Among stock markets, Tokyo tumbled 1.9 percent on a stronger yen after a surprise tweak of the Bank of Japan’s stimulus fell flat as it failed to widen its crucial bond-buying scheme.
“At first it seemed like the BoJ was progressing with easing, but when you look at what’s inside that, it’s nothing much,” Ayako Seratni, a Tokyo-based market strategist at Sumitomo Mitsui Trust Bank, told Bloomberg News.
Oil
Oil edged down on Friday as bearish sentiment driven by oversupply rattled the market and was set to lead prices to a third straight weekly drop, the longest losing streak in four months.
Global benchmark Brent crude traded 1 cent lower at $37.05 a barrel at 1455 GMT. US crude futures fell to a near seven-year low of $34.41 a barrel but later recovered to $34.93, down 2 cents on Thursday’s close.
The global supply glut that brought prices close to 11-year lows this week means Brent will post losses for a third consecutive year, the first time that has happened since exchange-based oil trading started in the 1980s.
West Texas Intermediate (WTI) futures are set for a second straight yearly loss, the first time that will have happened for the US oil pricing benchmark since 1998.
“Prices are falling on continued bearish sentiment and maybe WTI has fallen on the conviction that it was priced too high against Brent,” said Carsten Fritsch, senior oil analyst at Commerzbank in Frankfurt. The WTI-Brent spread fell to the lowest in 11 months earlier this week at $1.10 a barrel. The differential has since recovered to $2.10 as WTI made bigger losses.
Traders were preparing for even lower crude prices next year by taking up more put options to sell US crude in February should prices fall to $30, $25 or even $20 per barrel, according to Reuters data.
Prominent oil trader Pierre Andurand said prices could fall below $25 a barrel in the first quarter of 2016.
“Recent developments on the supply side continue to point toward inventory builds that will put pressure on oil prices to bring them further down to below $30/bbl (barrel) and possibly at/below $25/bbl in the first quarter of 2016,” Andurand wrote in a letter reviewing the Andurand Capital Management fund’s performance through November, seen by Reuters.
Gold
Gold rose on Friday, recovering from its biggest daily loss in five months as stocks and the dollar retreated, but remained near multi-year lows after the Federal Reserve lifted US interest rates for the first time in nearly a decade.

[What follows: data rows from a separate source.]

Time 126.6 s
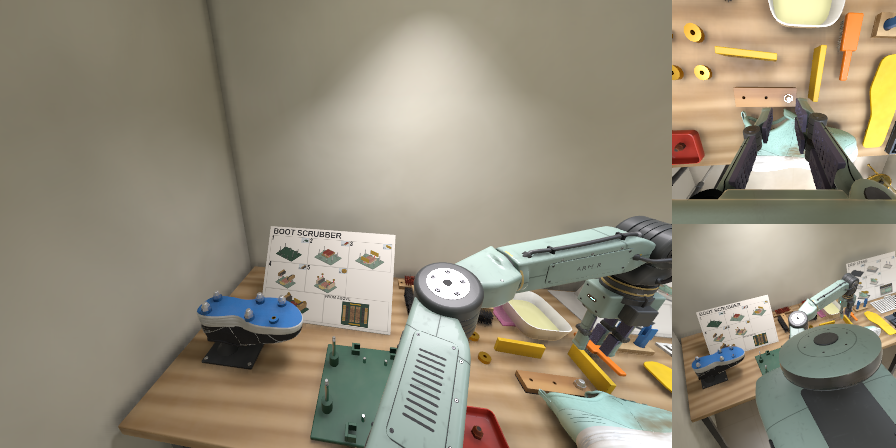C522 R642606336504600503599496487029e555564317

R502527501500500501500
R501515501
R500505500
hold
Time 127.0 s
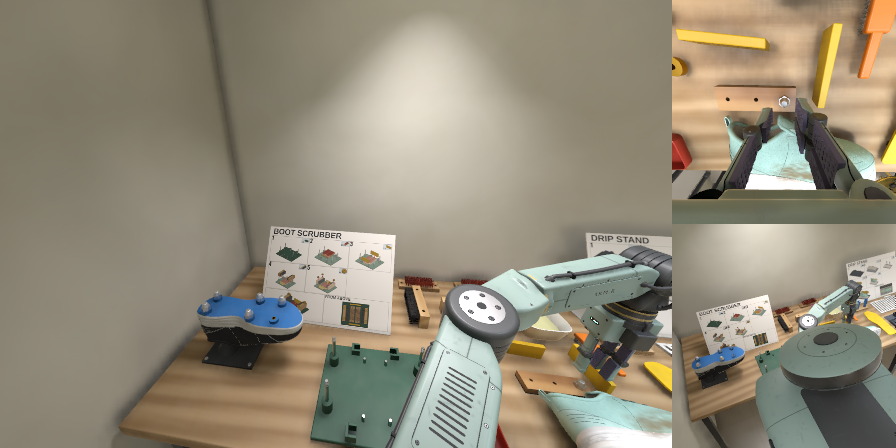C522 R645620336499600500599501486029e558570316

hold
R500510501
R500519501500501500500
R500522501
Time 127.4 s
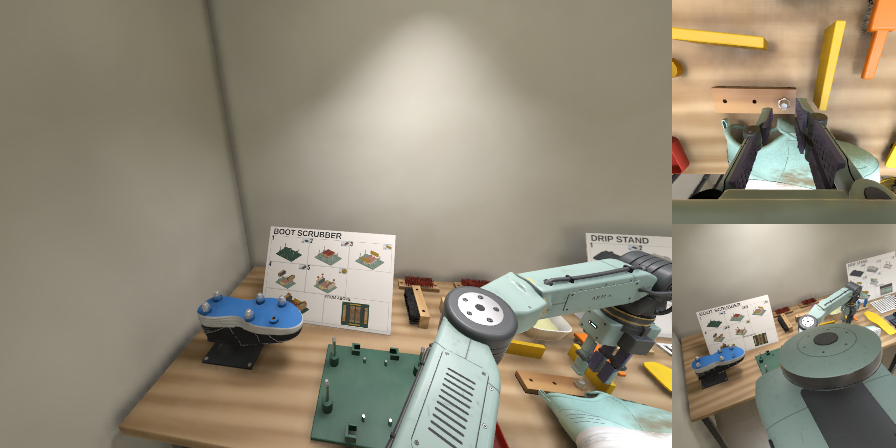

The metal has recovered some lost ground after bottoming out on Thursday at $1,047.25 an ounce, within a few dollars of a near six-year low reached on Dec 3.
Spot gold was up 0.8 percent at $1,059.80 an ounce at 1436 GMT, while US gold futures for February delivery were up $9.30 an ounce at $1,058.90.
The rate hike sparked a surge in the dollar and global stocks on Thursday, but led to a 2 percent slide in gold. Rising rates lift the opportunity cost of holding non-yielding bullion, while boosting the dollar, in which it is priced.
Gold has tumbled 11 percent this year as investors awaited the rate rise. Now that it is out of the way, attention is turning to other factors.